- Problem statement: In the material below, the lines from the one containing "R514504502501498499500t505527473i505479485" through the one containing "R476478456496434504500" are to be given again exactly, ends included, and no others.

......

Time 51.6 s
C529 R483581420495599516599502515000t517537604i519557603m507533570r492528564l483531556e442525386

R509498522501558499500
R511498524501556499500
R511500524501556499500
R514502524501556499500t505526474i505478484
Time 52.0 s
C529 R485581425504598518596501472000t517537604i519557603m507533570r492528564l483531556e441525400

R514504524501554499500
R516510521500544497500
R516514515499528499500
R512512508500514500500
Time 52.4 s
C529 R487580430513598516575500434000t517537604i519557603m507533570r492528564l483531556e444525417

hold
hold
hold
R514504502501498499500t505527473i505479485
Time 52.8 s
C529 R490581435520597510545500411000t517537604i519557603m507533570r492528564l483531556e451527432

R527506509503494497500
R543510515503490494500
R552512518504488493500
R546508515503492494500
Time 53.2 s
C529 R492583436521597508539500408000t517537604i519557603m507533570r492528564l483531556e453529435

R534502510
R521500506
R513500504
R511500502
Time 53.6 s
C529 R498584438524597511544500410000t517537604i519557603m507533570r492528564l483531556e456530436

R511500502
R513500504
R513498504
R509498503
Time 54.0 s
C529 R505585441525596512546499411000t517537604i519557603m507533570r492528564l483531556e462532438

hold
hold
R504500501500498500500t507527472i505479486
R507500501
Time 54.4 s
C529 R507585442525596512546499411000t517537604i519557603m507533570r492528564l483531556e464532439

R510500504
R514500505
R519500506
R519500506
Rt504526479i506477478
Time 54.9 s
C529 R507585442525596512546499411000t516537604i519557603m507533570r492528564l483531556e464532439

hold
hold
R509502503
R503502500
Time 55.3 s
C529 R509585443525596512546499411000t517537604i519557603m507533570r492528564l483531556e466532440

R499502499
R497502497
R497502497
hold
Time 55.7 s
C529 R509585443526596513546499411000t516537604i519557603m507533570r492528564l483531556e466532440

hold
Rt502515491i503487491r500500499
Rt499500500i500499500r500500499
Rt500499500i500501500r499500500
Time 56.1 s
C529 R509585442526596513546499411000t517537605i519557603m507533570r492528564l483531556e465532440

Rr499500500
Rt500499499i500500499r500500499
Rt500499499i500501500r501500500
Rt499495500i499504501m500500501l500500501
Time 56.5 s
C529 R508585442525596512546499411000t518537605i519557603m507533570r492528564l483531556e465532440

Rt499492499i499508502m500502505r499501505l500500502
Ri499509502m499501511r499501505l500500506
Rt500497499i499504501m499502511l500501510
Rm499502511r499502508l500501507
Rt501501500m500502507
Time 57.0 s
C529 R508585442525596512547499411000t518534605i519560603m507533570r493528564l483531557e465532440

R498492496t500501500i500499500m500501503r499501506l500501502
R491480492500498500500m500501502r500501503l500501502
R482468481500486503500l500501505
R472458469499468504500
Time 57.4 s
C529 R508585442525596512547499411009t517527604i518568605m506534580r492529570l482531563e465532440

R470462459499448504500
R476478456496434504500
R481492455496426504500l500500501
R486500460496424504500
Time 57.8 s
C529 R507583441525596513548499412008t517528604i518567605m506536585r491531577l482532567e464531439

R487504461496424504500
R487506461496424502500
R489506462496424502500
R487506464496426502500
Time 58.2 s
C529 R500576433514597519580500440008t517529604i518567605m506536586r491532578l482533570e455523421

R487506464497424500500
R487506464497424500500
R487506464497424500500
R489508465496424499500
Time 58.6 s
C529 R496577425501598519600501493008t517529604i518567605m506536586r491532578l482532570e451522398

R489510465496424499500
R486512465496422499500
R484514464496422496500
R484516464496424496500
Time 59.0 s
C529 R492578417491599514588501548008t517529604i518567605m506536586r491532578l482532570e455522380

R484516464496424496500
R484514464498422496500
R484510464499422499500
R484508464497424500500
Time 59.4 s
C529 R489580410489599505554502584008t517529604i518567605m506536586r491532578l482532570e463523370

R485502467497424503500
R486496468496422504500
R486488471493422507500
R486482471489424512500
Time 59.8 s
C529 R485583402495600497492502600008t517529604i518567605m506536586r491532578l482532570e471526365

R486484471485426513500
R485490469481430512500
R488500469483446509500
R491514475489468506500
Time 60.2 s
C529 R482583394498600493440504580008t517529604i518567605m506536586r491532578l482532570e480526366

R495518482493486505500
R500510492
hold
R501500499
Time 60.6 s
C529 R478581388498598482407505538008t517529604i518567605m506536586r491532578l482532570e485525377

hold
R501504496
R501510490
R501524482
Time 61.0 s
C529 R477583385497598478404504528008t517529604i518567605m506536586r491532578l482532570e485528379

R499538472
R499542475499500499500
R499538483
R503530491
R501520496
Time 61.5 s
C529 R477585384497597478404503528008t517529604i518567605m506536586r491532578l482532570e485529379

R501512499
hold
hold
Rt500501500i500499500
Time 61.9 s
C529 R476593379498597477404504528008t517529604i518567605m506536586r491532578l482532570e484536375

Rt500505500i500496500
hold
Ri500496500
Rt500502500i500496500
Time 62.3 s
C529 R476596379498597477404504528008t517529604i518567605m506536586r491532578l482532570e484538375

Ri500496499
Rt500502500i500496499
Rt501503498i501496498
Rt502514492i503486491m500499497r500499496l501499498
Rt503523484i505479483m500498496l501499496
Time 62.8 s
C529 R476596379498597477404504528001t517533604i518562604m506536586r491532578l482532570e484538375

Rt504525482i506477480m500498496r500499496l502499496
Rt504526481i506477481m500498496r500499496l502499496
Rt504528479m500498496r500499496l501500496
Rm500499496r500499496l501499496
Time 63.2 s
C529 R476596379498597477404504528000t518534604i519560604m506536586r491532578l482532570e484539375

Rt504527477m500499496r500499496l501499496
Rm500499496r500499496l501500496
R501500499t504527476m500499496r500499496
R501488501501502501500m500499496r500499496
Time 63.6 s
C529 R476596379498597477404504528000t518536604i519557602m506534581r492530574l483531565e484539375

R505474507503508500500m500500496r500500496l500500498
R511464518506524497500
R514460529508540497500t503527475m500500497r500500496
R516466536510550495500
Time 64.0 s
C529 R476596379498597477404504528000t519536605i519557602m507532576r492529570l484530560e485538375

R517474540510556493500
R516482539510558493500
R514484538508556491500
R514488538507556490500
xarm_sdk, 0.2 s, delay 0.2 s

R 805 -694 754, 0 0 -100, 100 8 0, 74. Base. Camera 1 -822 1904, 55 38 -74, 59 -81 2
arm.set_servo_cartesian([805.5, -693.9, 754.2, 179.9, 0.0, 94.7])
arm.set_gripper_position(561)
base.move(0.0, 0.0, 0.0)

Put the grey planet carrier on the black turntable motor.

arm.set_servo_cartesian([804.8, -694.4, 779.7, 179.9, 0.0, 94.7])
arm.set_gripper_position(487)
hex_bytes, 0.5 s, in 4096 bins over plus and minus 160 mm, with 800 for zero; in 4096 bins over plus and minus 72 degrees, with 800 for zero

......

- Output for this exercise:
R514504502501498499500t505527473i505479485
Time 52.8 s
C529 R490581435520597510545500411000t517537604i519557603m507533570r492528564l483531556e451527432

R527506509503494497500
R543510515503490494500
R552512518504488493500
R546508515503492494500
Time 53.2 s
C529 R492583436521597508539500408000t517537604i519557603m507533570r492528564l483531556e453529435

R534502510
R521500506
R513500504
R511500502
Time 53.6 s
C529 R498584438524597511544500410000t517537604i519557603m507533570r492528564l483531556e456530436

R511500502
R513500504
R513498504
R509498503
Time 54.0 s
C529 R505585441525596512546499411000t517537604i519557603m507533570r492528564l483531556e462532438

hold
hold
R504500501500498500500t507527472i505479486
R507500501
Time 54.4 s
C529 R507585442525596512546499411000t517537604i519557603m507533570r492528564l483531556e464532439

R510500504
R514500505
R519500506
R519500506
Rt504526479i506477478
Time 54.9 s
C529 R507585442525596512546499411000t516537604i519557603m507533570r492528564l483531556e464532439

hold
hold
R509502503
R503502500
Time 55.3 s
C529 R509585443525596512546499411000t517537604i519557603m507533570r492528564l483531556e466532440

R499502499
R497502497
R497502497
hold
Time 55.7 s
C529 R509585443526596513546499411000t516537604i519557603m507533570r492528564l483531556e466532440

hold
Rt502515491i503487491r500500499
Rt499500500i500499500r500500499
Rt500499500i500501500r499500500
Time 56.1 s
C529 R509585442526596513546499411000t517537605i519557603m507533570r492528564l483531556e465532440

Rr499500500
Rt500499499i500500499r500500499
Rt500499499i500501500r501500500
Rt499495500i499504501m500500501l500500501
Time 56.5 s
C529 R508585442525596512546499411000t518537605i519557603m507533570r492528564l483531556e465532440

Rt499492499i499508502m500502505r499501505l500500502
Ri499509502m499501511r499501505l500500506
Rt500497499i499504501m499502511l500501510
Rm499502511r499502508l500501507
Rt501501500m500502507
Time 57.0 s
C529 R508585442525596512547499411000t518534605i519560603m507533570r493528564l483531557e465532440

R498492496t500501500i500499500m500501503r499501506l500501502
R491480492500498500500m500501502r500501503l500501502
R482468481500486503500l500501505
R472458469499468504500
Time 57.4 s
C529 R508585442525596512547499411009t517527604i518568605m506534580r492529570l482531563e465532440

R470462459499448504500
R476478456496434504500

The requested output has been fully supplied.